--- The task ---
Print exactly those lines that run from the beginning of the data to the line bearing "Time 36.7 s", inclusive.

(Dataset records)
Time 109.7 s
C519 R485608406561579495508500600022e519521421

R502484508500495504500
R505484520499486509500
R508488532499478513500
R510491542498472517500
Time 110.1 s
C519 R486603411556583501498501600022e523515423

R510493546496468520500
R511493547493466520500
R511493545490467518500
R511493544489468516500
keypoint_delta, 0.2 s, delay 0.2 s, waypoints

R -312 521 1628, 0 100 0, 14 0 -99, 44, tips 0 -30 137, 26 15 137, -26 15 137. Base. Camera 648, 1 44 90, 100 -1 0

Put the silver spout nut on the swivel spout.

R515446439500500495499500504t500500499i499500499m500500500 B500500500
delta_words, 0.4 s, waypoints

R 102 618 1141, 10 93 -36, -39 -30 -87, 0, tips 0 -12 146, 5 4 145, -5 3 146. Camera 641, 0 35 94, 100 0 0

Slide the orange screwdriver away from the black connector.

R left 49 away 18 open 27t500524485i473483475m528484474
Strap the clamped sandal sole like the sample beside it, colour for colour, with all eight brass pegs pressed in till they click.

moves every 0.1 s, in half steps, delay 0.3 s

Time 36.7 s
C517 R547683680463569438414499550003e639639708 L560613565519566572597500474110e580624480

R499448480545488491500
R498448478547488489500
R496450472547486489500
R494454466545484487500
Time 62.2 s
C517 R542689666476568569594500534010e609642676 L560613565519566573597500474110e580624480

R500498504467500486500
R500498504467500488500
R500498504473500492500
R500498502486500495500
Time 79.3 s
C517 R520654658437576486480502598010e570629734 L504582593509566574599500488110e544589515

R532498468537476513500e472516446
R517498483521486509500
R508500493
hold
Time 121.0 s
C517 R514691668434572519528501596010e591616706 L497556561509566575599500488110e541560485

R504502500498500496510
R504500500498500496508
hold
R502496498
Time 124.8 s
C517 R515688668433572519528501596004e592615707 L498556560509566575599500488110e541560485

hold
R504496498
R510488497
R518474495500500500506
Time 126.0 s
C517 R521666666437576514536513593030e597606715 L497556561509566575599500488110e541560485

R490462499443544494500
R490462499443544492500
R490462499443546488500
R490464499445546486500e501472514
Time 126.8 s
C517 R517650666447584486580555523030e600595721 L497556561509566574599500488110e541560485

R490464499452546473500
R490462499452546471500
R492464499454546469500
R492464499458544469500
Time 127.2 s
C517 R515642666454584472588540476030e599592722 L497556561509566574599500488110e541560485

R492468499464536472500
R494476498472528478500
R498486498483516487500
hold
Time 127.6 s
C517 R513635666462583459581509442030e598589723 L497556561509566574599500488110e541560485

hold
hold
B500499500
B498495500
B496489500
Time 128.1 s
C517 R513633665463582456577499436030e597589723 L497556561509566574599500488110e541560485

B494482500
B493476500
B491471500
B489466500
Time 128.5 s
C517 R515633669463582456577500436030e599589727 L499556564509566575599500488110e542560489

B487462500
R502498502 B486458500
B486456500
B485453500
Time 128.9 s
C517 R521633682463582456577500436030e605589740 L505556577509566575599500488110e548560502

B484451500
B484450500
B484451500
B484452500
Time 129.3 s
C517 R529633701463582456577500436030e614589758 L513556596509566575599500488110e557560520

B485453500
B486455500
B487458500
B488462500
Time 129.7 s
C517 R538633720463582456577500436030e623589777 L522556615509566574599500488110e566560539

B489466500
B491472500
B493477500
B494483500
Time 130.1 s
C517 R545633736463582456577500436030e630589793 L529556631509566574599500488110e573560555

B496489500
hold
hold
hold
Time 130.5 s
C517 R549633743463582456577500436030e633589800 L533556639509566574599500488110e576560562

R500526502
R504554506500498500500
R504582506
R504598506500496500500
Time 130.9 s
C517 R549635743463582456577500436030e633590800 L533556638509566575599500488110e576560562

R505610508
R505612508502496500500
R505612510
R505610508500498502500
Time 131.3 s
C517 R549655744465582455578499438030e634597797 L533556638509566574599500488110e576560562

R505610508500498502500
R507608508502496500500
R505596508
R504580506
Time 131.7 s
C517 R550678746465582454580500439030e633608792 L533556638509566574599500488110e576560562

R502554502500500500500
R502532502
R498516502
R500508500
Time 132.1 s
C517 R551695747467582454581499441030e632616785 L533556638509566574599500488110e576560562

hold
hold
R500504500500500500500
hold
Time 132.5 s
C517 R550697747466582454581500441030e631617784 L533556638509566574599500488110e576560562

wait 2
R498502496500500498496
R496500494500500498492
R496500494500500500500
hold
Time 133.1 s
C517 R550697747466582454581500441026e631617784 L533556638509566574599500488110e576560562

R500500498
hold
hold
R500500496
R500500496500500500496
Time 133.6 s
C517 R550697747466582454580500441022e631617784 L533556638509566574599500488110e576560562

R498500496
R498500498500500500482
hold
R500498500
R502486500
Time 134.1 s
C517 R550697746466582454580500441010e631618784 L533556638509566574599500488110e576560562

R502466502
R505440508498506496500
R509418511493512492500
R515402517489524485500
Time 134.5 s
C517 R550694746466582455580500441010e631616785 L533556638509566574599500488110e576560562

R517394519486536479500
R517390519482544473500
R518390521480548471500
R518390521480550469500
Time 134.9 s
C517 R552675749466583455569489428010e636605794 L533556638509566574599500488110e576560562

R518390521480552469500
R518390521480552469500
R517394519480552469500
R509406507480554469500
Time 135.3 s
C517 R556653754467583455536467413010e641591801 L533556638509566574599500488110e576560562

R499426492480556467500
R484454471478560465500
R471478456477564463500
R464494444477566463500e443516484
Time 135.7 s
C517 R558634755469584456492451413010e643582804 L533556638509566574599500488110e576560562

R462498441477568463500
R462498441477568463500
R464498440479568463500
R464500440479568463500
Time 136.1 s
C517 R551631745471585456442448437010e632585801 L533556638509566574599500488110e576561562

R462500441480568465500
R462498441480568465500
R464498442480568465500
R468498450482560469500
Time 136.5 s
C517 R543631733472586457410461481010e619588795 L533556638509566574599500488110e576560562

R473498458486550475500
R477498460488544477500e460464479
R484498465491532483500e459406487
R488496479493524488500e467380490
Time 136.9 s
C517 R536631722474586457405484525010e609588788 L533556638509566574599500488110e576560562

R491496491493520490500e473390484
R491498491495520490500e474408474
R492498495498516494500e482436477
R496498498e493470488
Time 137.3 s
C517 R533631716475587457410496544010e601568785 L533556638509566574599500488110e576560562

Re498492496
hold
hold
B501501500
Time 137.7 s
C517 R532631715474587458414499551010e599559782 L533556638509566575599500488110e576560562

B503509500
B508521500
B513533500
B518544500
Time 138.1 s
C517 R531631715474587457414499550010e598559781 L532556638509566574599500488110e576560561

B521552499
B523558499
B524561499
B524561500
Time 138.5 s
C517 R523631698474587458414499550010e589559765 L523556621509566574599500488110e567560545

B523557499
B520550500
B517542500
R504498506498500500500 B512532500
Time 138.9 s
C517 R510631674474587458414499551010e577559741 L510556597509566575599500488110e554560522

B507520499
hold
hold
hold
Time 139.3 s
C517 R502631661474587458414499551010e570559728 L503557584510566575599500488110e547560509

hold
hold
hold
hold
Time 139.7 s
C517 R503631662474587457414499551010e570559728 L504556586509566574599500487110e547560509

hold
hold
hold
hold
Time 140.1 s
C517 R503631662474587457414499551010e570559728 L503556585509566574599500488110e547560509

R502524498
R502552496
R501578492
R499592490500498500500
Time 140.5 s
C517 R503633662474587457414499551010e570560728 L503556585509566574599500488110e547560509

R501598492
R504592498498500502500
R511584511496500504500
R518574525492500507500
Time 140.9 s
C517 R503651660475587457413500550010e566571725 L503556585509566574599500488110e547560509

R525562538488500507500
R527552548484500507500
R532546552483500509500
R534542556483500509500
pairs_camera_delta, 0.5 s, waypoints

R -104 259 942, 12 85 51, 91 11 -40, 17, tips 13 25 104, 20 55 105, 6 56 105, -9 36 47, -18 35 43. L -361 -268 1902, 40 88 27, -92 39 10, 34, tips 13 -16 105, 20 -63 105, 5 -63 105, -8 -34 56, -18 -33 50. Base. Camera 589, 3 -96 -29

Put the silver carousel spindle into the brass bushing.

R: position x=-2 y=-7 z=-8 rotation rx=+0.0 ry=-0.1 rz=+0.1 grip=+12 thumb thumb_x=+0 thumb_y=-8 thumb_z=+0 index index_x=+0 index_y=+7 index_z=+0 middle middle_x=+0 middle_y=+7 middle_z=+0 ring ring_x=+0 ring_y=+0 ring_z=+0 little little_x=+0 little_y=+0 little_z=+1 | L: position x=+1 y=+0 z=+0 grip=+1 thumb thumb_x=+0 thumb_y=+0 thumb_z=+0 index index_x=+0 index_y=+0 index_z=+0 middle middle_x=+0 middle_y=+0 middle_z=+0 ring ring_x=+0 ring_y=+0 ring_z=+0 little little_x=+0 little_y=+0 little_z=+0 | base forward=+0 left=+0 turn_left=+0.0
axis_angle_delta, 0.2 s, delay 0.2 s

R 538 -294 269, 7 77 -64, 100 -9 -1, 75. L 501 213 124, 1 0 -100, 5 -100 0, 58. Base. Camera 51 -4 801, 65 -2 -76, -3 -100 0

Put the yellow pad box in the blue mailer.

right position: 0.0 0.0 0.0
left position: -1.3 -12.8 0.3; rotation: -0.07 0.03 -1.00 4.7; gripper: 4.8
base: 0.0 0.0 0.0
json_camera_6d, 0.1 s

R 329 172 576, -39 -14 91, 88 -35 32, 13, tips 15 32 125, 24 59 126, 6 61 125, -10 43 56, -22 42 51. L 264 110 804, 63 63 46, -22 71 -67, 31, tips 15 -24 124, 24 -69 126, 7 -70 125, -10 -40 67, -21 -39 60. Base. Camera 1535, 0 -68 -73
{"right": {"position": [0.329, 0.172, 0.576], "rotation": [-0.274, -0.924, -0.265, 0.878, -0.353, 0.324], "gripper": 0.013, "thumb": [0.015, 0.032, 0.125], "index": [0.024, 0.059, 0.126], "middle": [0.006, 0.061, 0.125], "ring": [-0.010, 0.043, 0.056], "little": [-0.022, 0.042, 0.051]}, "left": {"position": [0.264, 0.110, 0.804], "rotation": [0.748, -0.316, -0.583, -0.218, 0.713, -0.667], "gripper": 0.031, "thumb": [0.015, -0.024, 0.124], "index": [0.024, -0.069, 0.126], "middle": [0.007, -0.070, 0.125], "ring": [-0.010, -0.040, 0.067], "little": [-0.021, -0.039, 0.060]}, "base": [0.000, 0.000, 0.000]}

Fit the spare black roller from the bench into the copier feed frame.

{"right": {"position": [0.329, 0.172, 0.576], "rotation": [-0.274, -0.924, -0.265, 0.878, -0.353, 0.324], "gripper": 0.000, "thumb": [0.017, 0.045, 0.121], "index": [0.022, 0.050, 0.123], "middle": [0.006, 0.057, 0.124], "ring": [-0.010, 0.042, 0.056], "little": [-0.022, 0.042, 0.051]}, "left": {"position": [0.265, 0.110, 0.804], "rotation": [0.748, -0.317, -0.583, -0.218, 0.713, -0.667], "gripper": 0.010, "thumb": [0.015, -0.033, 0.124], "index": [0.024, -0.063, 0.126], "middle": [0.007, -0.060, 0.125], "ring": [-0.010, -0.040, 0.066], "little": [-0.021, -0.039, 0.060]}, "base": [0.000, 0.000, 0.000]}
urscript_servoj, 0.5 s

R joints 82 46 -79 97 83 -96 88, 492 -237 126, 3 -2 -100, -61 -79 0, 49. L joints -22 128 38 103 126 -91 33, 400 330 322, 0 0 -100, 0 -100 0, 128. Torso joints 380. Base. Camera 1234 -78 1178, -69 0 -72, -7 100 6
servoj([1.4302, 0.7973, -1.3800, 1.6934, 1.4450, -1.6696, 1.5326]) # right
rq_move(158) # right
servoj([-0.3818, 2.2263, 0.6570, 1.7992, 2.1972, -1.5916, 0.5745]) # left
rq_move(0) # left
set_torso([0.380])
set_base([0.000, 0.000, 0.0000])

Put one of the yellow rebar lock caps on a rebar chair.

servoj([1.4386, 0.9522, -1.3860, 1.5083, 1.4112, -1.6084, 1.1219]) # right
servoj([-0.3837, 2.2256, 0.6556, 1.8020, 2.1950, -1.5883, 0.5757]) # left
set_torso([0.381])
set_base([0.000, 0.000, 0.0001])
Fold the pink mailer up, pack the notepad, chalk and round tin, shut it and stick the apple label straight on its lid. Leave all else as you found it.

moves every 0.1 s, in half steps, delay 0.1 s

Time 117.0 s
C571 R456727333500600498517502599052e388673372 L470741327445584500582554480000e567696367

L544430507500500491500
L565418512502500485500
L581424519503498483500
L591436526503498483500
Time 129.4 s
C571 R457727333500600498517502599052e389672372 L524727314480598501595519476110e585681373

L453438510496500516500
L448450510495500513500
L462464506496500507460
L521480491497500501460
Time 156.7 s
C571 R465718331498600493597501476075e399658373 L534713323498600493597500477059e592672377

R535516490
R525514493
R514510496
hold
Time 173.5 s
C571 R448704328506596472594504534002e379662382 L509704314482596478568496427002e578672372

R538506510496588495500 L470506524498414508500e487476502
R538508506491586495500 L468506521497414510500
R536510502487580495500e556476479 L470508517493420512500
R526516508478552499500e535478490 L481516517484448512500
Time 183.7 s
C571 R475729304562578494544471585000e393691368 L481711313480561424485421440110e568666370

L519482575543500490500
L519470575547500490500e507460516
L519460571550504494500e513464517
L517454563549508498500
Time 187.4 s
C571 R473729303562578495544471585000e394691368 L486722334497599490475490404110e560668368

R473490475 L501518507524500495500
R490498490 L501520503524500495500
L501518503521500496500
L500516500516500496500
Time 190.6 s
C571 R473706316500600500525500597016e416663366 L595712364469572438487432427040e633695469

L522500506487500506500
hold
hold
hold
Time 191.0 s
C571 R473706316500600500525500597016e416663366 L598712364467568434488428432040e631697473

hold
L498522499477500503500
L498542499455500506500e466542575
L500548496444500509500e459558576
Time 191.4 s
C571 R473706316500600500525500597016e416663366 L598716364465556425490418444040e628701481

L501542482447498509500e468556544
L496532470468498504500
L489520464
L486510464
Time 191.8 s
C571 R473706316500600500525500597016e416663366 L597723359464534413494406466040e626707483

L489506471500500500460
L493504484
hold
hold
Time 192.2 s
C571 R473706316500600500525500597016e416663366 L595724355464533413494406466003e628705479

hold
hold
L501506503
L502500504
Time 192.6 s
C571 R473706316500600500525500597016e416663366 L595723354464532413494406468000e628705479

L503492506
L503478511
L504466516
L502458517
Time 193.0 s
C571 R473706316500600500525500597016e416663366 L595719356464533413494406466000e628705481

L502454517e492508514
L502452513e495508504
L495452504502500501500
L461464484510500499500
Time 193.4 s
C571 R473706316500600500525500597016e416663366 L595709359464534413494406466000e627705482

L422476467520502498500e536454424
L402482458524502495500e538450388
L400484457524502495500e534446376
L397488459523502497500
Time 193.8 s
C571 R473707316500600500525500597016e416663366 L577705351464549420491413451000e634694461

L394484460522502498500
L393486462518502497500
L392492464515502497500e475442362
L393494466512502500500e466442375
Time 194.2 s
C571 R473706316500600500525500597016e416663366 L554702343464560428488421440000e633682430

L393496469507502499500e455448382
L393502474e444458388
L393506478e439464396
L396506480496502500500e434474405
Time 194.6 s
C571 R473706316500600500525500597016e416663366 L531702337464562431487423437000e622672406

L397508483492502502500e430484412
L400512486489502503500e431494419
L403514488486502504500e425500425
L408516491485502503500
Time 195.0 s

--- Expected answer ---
Time 109.7 s
C519 R485608406561579495508500600022e519521421

R502484508500495504500
R505484520499486509500
R508488532499478513500
R510491542498472517500
Time 110.1 s
C519 R486603411556583501498501600022e523515423

R510493546496468520500
R511493547493466520500
R511493545490467518500
R511493544489468516500
keypoint_delta, 0.2 s, delay 0.2 s, waypoints

R -312 521 1628, 0 100 0, 14 0 -99, 44, tips 0 -30 137, 26 15 137, -26 15 137. Base. Camera 648, 1 44 90, 100 -1 0

Put the silver spout nut on the swivel spout.

R515446439500500495499500504t500500499i499500499m500500500 B500500500
delta_words, 0.4 s, waypoints

R 102 618 1141, 10 93 -36, -39 -30 -87, 0, tips 0 -12 146, 5 4 145, -5 3 146. Camera 641, 0 35 94, 100 0 0

Slide the orange screwdriver away from the black connector.

R left 49 away 18 open 27t500524485i473483475m528484474
Strap the clamped sandal sole like the sample beside it, colour for colour, with all eight brass pegs pressed in till they click.

moves every 0.1 s, in half steps, delay 0.3 s

Time 36.7 s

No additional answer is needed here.